Kliger cited Pandora as a direct example. The jewelry brand implemented an AI-powered product search in September and saw product lookups become 66% faster, with 30 seconds saved per item and item-to-cart speed doubling. The improvement addressed a specific operational challenge: Pandora does not use barcodes on displayed products, so associates previously had to look up items manually in a reference book.
“This empowers brand new associates who before did not have the knowledge of how the book was laid out with all the products to actually perform like they’re in the top 5% of that store’s staff,” Kliger said.
He also described a capability within KWI’s platform that allows associates to search for products by speaking directly to the POS. For example, asking for skin creams that do not contain a specific allergen. “Today if I want to sell you some skin cream and you tell me that you’re allergic to this particular ingredient, I don’t even think that’s possible without AI,” he said.
The Architecture Question: Unified Commerce vs. Bolt-On AI
Kliger was direct about the limits of AI layered onto fragmented systems. Without clean, unified data, AI cannot deliver the full picture it needs to be useful, and may lead to poor decisions.
“Having AI bolt on top of a POS system versus a unified commerce platform will not reach the goals that brand is looking to achieve because they’ll only have a certain amount of data,” he said.
A unified commerce architecture, by contrast, gives associates a single view of the customer, inventory, order history, returns and fulfillment options across channels. That foundation enables endless-aisle selling and smoother returns, all in one interface, without toggling between systems.

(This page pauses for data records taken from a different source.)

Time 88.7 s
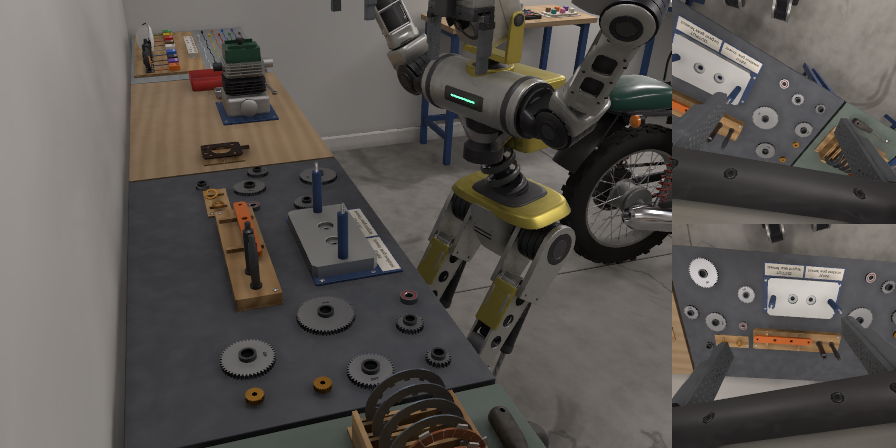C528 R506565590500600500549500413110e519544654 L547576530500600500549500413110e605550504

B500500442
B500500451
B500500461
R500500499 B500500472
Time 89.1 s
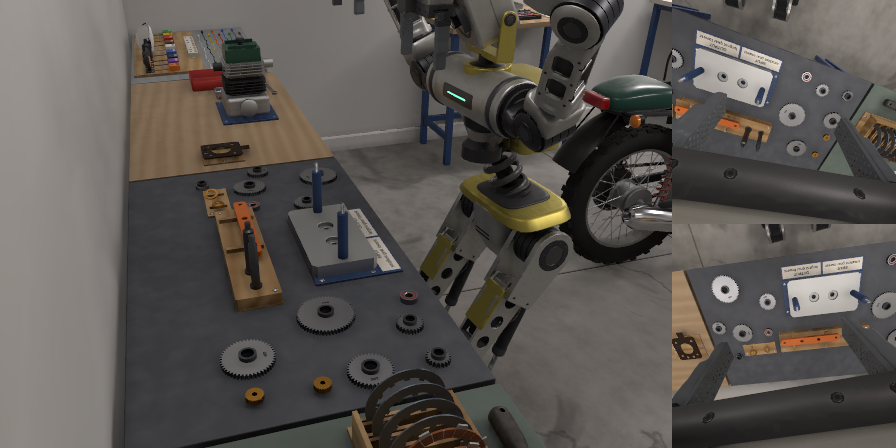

He pointed to John Hardy as an example: the brand drove a 23% sales lift on targeted campaigns because its customer data was clean and unified. The contrast, Kliger noted, is retailers who maintain separate customer records for online and in-store purchases, making it impossible to get a complete view of that customer’s history or lifetime value.
The Associate Role in 2030
Looking ahead to 2030, Kliger described a shift away from the cashier function and toward a more advisory role. Routine tasks such as paperwork, lookups and calls to other stores will be handled more efficiently by AI, freeing associates to spend more time selling and solving customer problems.
“In 2030, the associate is not a cashier,” Kliger said. “They’re a ‘clienteling’ expert, a stylist, a problem solver, an expert in the product, a brand ambassador.”
He compared the future associate to a car dealership salesperson who knows every feature of every model, except that retail involves thousands of products across different sizes, styles and customer preferences. AI, he argued, gives associates the product knowledge depth needed to have those expert conversations at scale.
Kliger also made a point about employee retention. Better tools do not just improve the customer experience, they make the job less frustrating and more effective, which reduces turnover. “People leave their companies because their job is too hard,” he said. “They’re not given the right tools.”
Measuring the Return on AI Investment
When asked how retailers should measure success with AI, Kliger framed it as an investment question, not a cost question.
Key metrics he identified include time to serve a customer, number of transactions, line items per transaction, employee retention, revenue and profitability. “AI cannot be an expense that will take more margin out of your business,” he said. “AI has to actually increase your retention, your profitability and your revenue because it’s an investment, not an expense.”
His closing message for specialty retail leaders was straightforward: “Retail is about people. AI just lets the good ones become great. And the retailers seeing the greatest returns are the ones doubling down on those people, not cutting them. Because the ones that cut them, by 2030, they probably won’t be around.”